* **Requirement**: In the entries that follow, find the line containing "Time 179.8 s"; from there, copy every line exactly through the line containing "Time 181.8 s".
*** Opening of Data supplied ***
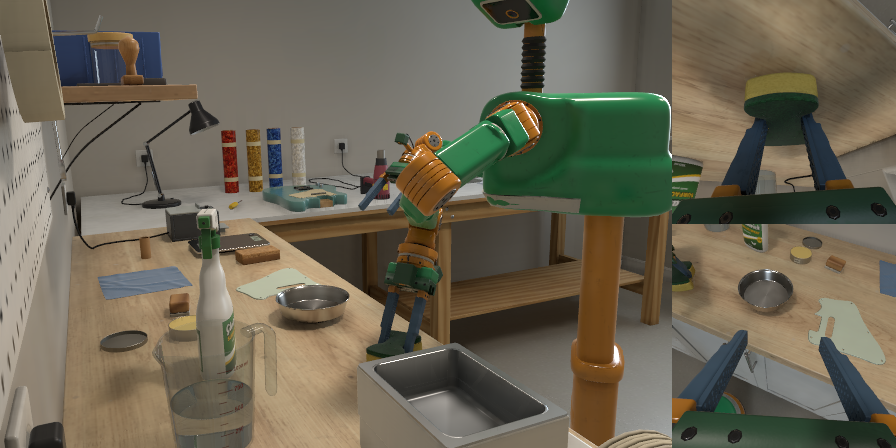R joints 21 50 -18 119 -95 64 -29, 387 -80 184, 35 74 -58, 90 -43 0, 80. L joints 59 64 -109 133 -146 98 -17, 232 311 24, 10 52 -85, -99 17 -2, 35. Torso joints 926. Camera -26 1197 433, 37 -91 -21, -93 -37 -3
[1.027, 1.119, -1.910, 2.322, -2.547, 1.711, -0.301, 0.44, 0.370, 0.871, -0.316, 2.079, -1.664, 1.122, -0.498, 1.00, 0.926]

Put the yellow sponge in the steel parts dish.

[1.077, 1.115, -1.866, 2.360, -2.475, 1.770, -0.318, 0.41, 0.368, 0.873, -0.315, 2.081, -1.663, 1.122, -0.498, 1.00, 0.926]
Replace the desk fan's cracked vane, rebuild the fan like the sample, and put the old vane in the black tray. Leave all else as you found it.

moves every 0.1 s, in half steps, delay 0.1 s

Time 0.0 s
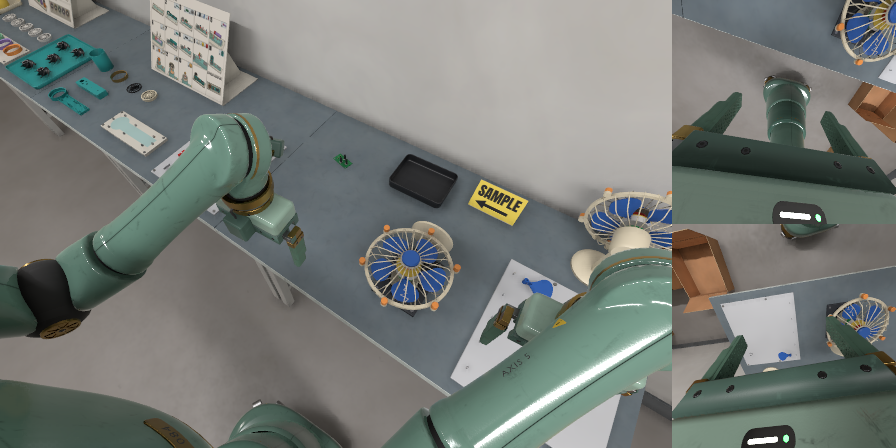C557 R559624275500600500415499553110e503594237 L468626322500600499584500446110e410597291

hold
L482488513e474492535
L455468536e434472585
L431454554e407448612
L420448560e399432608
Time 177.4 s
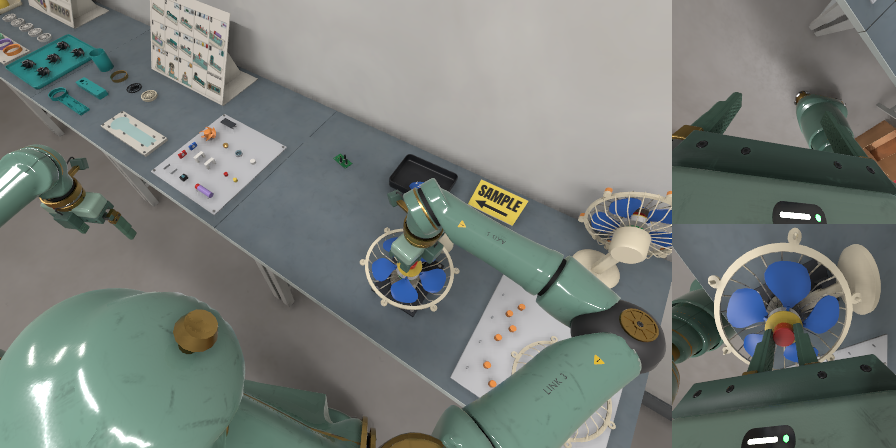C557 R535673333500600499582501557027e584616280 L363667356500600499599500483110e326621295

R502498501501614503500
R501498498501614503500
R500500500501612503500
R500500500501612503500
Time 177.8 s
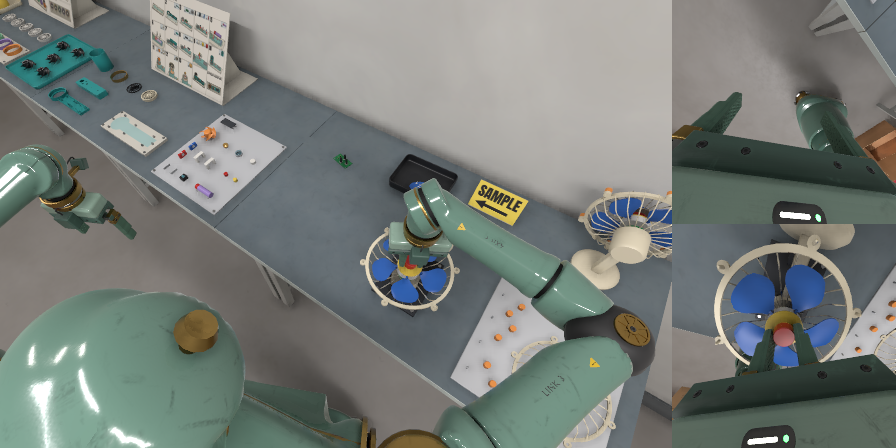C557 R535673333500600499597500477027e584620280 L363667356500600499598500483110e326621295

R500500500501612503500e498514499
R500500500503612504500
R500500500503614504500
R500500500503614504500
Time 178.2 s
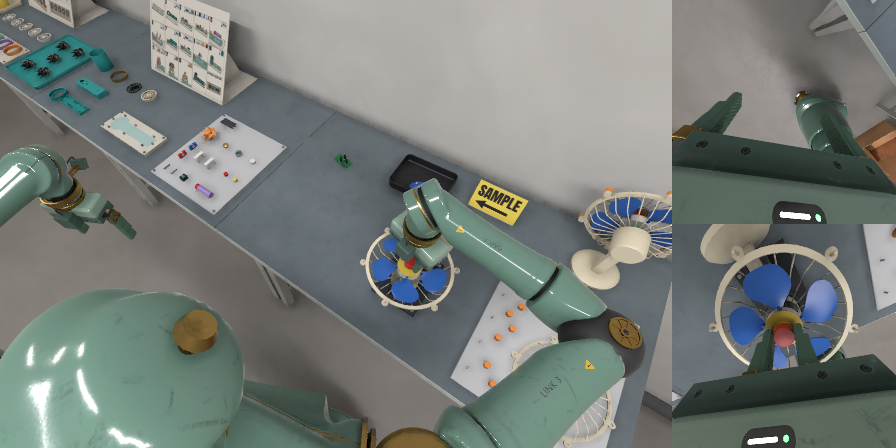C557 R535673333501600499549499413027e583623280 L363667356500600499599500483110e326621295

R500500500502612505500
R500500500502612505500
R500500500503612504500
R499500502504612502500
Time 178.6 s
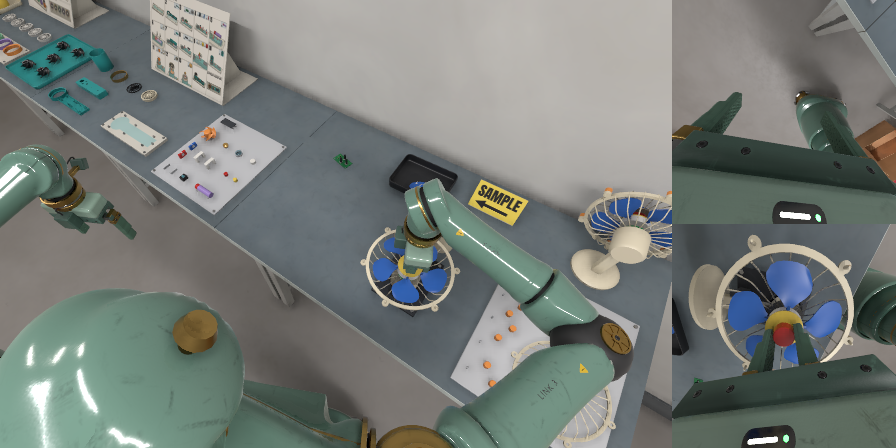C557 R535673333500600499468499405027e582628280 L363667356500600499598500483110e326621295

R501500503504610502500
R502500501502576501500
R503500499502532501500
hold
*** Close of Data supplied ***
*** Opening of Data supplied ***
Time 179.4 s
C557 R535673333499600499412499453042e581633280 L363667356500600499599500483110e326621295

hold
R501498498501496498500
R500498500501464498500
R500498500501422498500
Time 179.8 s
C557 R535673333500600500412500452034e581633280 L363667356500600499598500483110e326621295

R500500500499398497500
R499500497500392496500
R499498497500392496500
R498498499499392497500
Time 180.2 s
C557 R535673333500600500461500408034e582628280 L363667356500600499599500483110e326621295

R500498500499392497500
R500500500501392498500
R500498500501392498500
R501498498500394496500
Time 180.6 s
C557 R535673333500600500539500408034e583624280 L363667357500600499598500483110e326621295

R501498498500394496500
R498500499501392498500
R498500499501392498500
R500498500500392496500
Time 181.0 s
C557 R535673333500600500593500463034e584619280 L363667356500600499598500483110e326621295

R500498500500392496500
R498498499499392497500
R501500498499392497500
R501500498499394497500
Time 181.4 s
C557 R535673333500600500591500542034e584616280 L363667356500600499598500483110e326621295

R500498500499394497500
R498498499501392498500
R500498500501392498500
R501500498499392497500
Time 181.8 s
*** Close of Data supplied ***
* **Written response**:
Time 179.8 s
C557 R535673333500600500412500452034e581633280 L363667356500600499598500483110e326621295

R500500500499398497500
R499500497500392496500
R499498497500392496500
R498498499499392497500
Time 180.2 s
C557 R535673333500600500461500408034e582628280 L363667356500600499599500483110e326621295

R500498500499392497500
R500500500501392498500
R500498500501392498500
R501498498500394496500
Time 180.6 s
C557 R535673333500600500539500408034e583624280 L363667357500600499598500483110e326621295

R501498498500394496500
R498500499501392498500
R498500499501392498500
R500498500500392496500
Time 181.0 s
C557 R535673333500600500593500463034e584619280 L363667356500600499598500483110e326621295

R500498500500392496500
R498498499499392497500
R501500498499392497500
R501500498499394497500
Time 181.4 s
C557 R535673333500600500591500542034e584616280 L363667356500600499598500483110e326621295

R500498500499394497500
R498498499501392498500
R500498500501392498500
R501500498499392497500
Time 181.8 s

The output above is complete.